Holy Basil (Tulsi) and Cortisol, Blood Glucose: Controlled Trial Evidence

May 14, 2026 · 4 min read ·

Holy basilOcimum tenuiflorum, called tulsi in Ayurveda and sometimes Ocimum sanctum in older literature — sits in a different category from kitchen basil (Ocimum basilicum). It is consumed in India as a daily tea, leaf, or capsule, and is positioned in wellness markets as an adaptogen alongside ashwagandha and rhodiola. The randomized-trial record is small but more consistent than for most herbal stress remedies — particularly for cortisol modulation, mild anxiety, and modest glycemic improvement.

What is actually in tulsi

The active constituents include eugenol, ursolic acid, rosmarinic acid, carnosic acid, oleanolic acid, and several flavonoids. Standardized extracts (commonly 2.5 percent ursolic acid) are used in most clinical trials, while traditional preparations rely on whole-leaf tea or fresh leaves. The phytochemistry overlaps somewhat with rosemary, which makes head-to-head trials messy and may explain part of the modest anxiolytic signal.

Cortisol and perceived stress trials

Cohen and colleagues reviewed the human evidence in 2014 and identified six controlled trials reporting reductions in self-rated stress, anxiety, or depression with tulsi extracts at doses of 300-1,200 mg/day [1]. Bhattacharyya and colleagues randomized 35 adults with generalized anxiety disorder to 500 mg twice daily of O. sanctum leaf extract or placebo for 60 days; the active arm showed significant reduction in Hamilton anxiety scale scores [2]. Saxena and colleagues randomized 158 stressed adults to a standardized tulsi extract (1,200 mg/day OciBest formulation) for six weeks and found reductions in stress symptom scores compared to placebo [3].
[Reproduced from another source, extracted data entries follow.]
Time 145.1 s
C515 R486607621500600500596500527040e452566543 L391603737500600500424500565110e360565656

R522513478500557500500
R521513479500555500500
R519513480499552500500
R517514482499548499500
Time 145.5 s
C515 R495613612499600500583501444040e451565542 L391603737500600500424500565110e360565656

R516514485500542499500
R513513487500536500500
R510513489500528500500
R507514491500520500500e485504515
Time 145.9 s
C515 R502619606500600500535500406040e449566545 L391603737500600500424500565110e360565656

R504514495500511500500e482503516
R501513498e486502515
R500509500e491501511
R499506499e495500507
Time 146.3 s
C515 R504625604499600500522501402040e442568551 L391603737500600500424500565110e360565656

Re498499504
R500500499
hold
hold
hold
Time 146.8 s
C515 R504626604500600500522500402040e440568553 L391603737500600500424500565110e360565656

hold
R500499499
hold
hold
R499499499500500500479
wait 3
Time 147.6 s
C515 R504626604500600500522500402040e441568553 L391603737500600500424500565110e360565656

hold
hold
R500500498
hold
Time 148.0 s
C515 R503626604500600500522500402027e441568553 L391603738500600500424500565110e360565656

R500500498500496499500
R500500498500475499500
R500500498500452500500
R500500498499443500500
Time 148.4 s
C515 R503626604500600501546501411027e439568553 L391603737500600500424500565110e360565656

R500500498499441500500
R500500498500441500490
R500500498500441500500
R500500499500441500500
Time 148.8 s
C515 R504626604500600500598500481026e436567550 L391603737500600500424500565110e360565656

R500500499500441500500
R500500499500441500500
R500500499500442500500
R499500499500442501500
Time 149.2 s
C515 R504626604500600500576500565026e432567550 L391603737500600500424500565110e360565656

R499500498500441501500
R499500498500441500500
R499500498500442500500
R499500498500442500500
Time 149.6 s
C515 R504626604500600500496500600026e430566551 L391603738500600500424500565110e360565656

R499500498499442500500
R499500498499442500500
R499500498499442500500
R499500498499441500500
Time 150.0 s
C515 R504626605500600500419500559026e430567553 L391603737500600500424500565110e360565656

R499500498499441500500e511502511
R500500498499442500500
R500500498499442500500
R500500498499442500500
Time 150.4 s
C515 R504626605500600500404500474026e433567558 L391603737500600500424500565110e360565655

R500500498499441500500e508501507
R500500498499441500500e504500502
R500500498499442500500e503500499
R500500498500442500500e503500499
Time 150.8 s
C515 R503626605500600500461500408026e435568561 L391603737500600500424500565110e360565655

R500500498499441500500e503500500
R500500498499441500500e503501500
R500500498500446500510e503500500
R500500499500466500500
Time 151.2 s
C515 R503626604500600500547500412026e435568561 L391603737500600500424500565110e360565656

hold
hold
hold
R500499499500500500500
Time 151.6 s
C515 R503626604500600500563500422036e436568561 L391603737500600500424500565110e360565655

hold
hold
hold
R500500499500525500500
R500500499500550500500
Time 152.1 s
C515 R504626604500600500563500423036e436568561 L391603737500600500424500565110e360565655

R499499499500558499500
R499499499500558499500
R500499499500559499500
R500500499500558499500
Glycemic and lipid effects

A 2017 systematic review and meta-analysis by Jamshidi and Cohen pooled trials in type 2 diabetes and prediabetes; tulsi significantly reduced fasting glucose by approximately 17.9 mg/dL and post-prandial glucose by 7.3 mg/dL across 10 trials. HbA1c reductions were modest and not consistently significant [4]. The mechanism is unclear but likely involves modest insulin sensitization, alpha-glucosidase inhibition, and pancreatic beta-cell support shown in animal models. The effect size is smaller than berberine or metformin and tulsi is not a substitute for guideline-directed glycemic therapy.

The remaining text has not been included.